Mire..., noches enteras he temblado así, me han
entrechocado los dientes, sin poder detenerlos; he creído que por el
terror se me romperían los huesos en las articulaciones, y he sentido los
cabellos sobre la frente como agujas, hasta la mañana, duros, derechos.

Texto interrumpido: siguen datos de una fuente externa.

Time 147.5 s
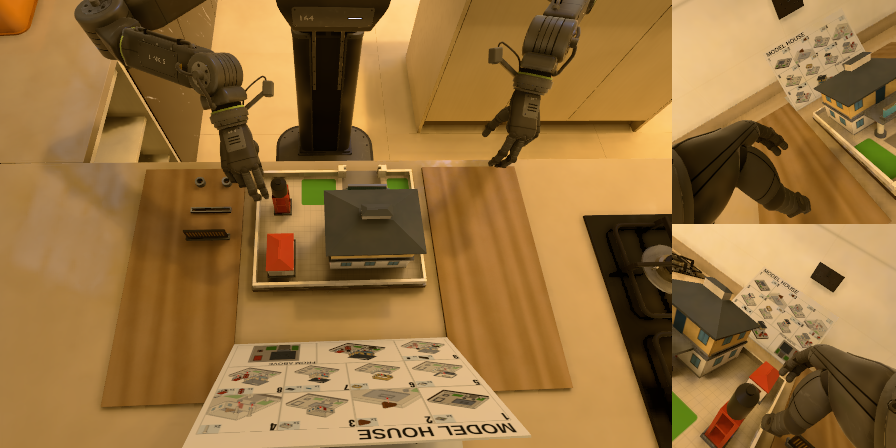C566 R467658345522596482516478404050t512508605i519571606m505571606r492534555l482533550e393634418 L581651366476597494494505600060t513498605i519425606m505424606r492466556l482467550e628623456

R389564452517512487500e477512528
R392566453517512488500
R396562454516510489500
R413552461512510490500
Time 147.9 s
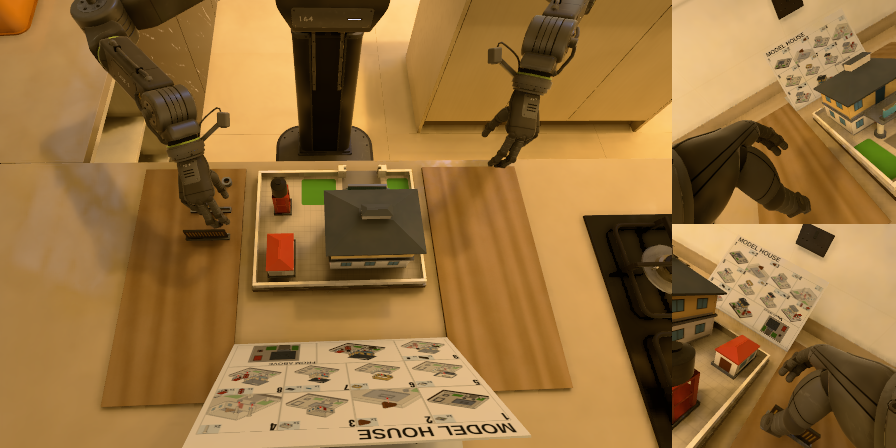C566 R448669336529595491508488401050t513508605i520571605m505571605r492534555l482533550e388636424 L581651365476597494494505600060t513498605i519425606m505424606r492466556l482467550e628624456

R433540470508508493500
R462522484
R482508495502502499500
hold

¿No tengo todos los cabellos blancos? Dígame: ¿no
están blancos?...
Gracias, señor. Mire: ya no tiemblo más... Estoy
enfermo, muy enfermo. ¿Cuántos días de vida me daría
usted, a juzgar por mi aspecto? Usted lo sabe: debo morir, cuanto antes
mejor.
Pero, sí..., sí, estoy perfectamente calmo. Le
contaré todo, desde el principio, como usted quiera: ordenadamente. La
razón no me ha abandonado todavía. Créame. Todo
comenzó así. En una casa de los barrios nuevos, una especie de
pensión, hace doce o trece años. Comíamos allí una
veintena de empleados, entre jóvenes y viejos. Ibamos a cenar todas las
noches, juntos a una. gran mesa. Nos conocíamos bastante bien, pese a no
trabajar en las mismas oficinas. Fue allí donde conocía Wanzer,
Julio Wanzer, hace doce o trece años...
¿Usted vio... el cadáver? ¿No le
pareció que había algo extraordinario en aquel rostro, en aquellos
ojos claros? Claro, que los ojos estaban cerrados. Los dos no. Ya lo sé.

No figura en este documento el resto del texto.